С позвоночника свисал красный в белый горошек галстук, концом провалившийся под рёбра грудной клетки. Белая рубашка чиновника была разорвана по плечам и до живота, рукавов и пуговиц не было. Думаю, милиция или бригада из дурдома обнаружит в гостиной Танькиной квартиры разодранный пиджак. Если, конечно, милиция или «пятая бригада» заинтересуется случаем с Танькой и её попорченным мужем — вовсе не мёртвым, как оказалось. Умирать, как я смотрю, люди нынче не спешат. Ни до милиции, ни до «скорой» дозвониться нельзя, и это наводит меня на мысль, что случай с Танькой — в городе не единственный.

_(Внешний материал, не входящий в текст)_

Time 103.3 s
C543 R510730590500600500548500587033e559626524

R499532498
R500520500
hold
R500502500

Что-то происходит. Людоедство. Прыжки с пятого этажа. Стрельба. Человек в пальто, набросившийся на подполковника. Нельзя никуда дозвониться. В новостях — ничего. Отключена вода. И тепло. Может, террористы отравили чем-то воду? Как они могли отравить её? Отравили Туру? Абсурд. И на водозаборазх вода проходит всякие там стадии очистки и дезинфекции. Танька ела яблоко. Красное. Она съела его — и с нею началось это. Замерла у окна, — а потом было то, что было. Может, муж и не бил её. Не толкал. Тут диверсия яблочная. Яблочные террористы завалили Тюмень (или страну) отравленными зелёными яблоками. Нет, не отравленными, а с каким-нибудь химическим веществом, делающим из человека хищного побелевшего людоеда. Яблоки, возможно, способствуют какой-то очень быстрой мутации, превращающей человека в совершенно новое существо, могущее жить без сердца и без дыхания. В существо со здоровым аппетитом. Умеющее спрыгнуть с пятого этажа и сохранить здоровый аппетит.

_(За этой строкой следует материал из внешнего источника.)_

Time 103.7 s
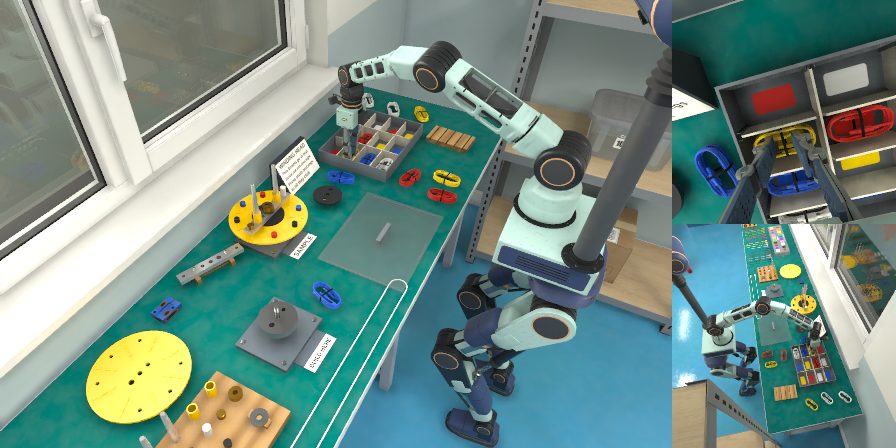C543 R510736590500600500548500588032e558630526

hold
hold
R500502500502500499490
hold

И кто же будет передавать эти людоедско-яблочные новости? Понятно, отчего ни слова по ТэВэ и по радио не передают. Власти решают, как бы так сообщить, чтобы сохранился порядок. Или как бы не сообщить. Власти, как всегда, либо боятся паники среди населения, либо не знают, как себя вести, либо ждут указаний более высоких властей, либо всё вместе. Либо случилось что-то такое жуткое (почему-то Танька, засыпаемая снежком, и её обглоданный муж кажутся мне не жуткими, а трагикомическими персонажами; потому, должно быть, что я всё ещё не верю в увиденное, как не верю в хоррор-кино), о чём власти сообщать вообще не хотят, пока не предпримут «надлежащие меры». Подтягивают какой-нибудь спецназ для «зачистки»… Или подвернувшихся солдатиков срочной службы — из какого-нибудь стройбата или желдорбата… Ага, а потом комендантский час «в связи с бактериологической опасностью», проверка паспортного режима, — и диктатура вынырнувшего из тени тюменского удельного князька, с ума сошедшего от нефтяных и газовых барышей, тяготеющего к мировой власти и готовящегося для начала низложить российского президента, не умеющего правильно распределять нефтяные доходы и делать газовую политику. А может, власти и не верят в то, что происходит. Думают, какие-то идиоты балуются, звонят по телефонам. Вот кто поверит в то, что жена съела мужа, спрыгнула из окна и съела ещё одного человека, пытавшегося ей помочь? «Алло, вас слушают. Ясно. Каннибализм на Рижской. Прыжки с пятого этажа. Обычное дело. Теперь все едят и прыгают. Сейчас вышлем спецназ, «скорую», бойцов ОМОН и наблюдателей из ООН. И водопроводчика». И общей городской реакции нет. Есть, допустим, реакция частная — тех же врачей «скорой помощи», у которых, можно предположить, все машины на вызовах, и телефоны, что называется, оборваны, и реакция милиционеров, до которых тоже нельзя дозвониться, потому что звонящих намного больше, чем отвечающих.